We will ensure that the pharmaceutical industry are aware of the research and its potential significance. The PI is on the Board of the Centre for Cognitive Neuroscience, a large consortium of academics and scientists at Eli Lilly. He also collaborates with/consults for various other Pharma. In a previous collaboration with Merz (Germany), he helped identify how an NMDA antagonist, memantine, could enhance synaptic plasticity that is now used as a treatment for Alzheimer's disease.

Information will be transferred via publication of the work in high impact journals, as well as through presentations at conferences. The discovery of the involvement of JAK2 and STAT3 in LTD has been published this year in Neuron and has already received over 5 citations including 2 in commentaries. It has also been the subject of a recent review targeting the general public and has been (and will be) presented at different conferences. Celine Nicolas has been invited to present her discovery at the BNA meeting in 2013 and at one of the prestigious Kavli Discusison Meetings of The Royal Society in 2013. Similar results are expected from this proposal.

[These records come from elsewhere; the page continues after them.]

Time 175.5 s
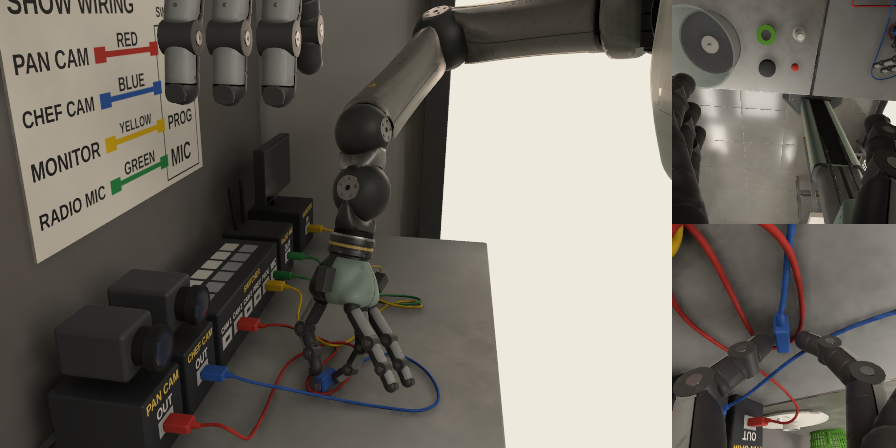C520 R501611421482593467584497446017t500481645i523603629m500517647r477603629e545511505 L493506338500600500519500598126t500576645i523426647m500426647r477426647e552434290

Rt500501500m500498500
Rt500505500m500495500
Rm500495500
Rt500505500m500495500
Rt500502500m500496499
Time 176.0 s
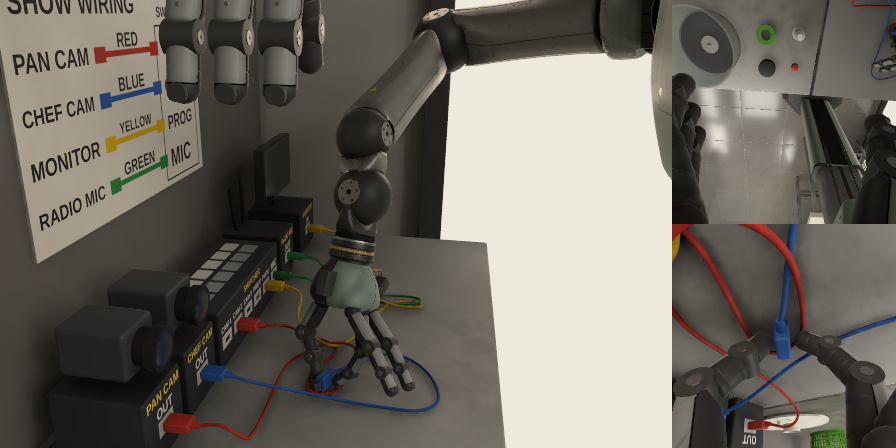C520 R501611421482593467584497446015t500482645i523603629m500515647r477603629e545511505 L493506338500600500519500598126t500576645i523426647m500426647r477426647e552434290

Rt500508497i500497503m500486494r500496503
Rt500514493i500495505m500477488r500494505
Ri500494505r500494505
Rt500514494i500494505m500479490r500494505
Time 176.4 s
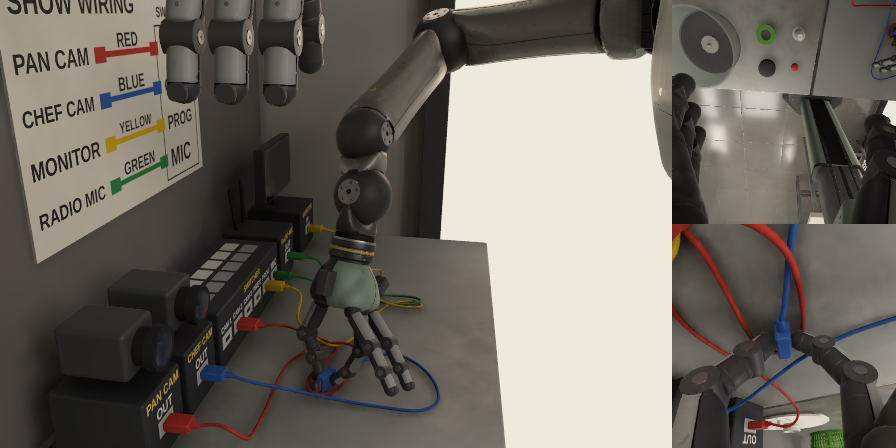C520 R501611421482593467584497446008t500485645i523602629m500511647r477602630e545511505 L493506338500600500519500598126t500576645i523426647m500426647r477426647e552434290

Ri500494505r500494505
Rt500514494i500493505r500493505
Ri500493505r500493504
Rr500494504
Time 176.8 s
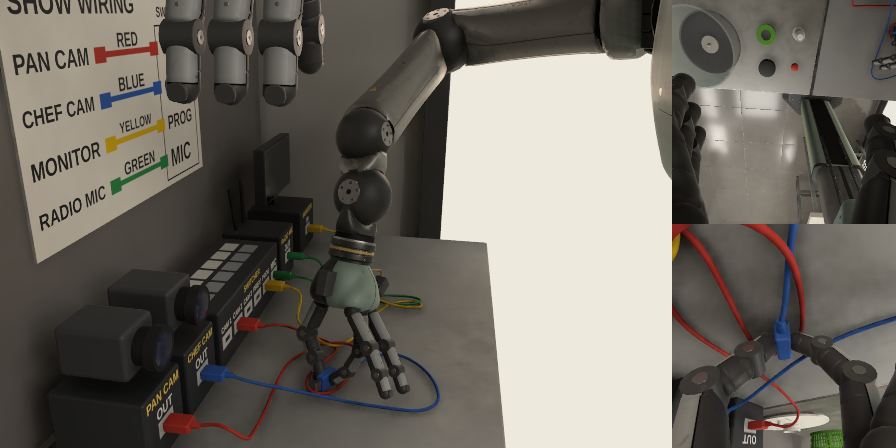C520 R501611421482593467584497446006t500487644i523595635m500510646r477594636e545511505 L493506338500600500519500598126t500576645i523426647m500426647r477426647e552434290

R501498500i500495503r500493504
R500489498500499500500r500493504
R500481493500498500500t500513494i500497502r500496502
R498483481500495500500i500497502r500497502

The impact of the research will happen immediately, with respect to how it will inform the scientific community, since the PI and his team regularly present their work at scientific congresses. The work will reach a large scientific audience since the PI is often asked to give plenary lectures at major congresses. In terms of new therapeutics, the time-scale will be much longer, due to the lead time for target validation and drug development. Since, however, the work is addressing the fundamental mechanisms of how our brain stores information, the long-term benefits are potentially very wide reaching, particularly in an aging society where cognitive decline is a major concern.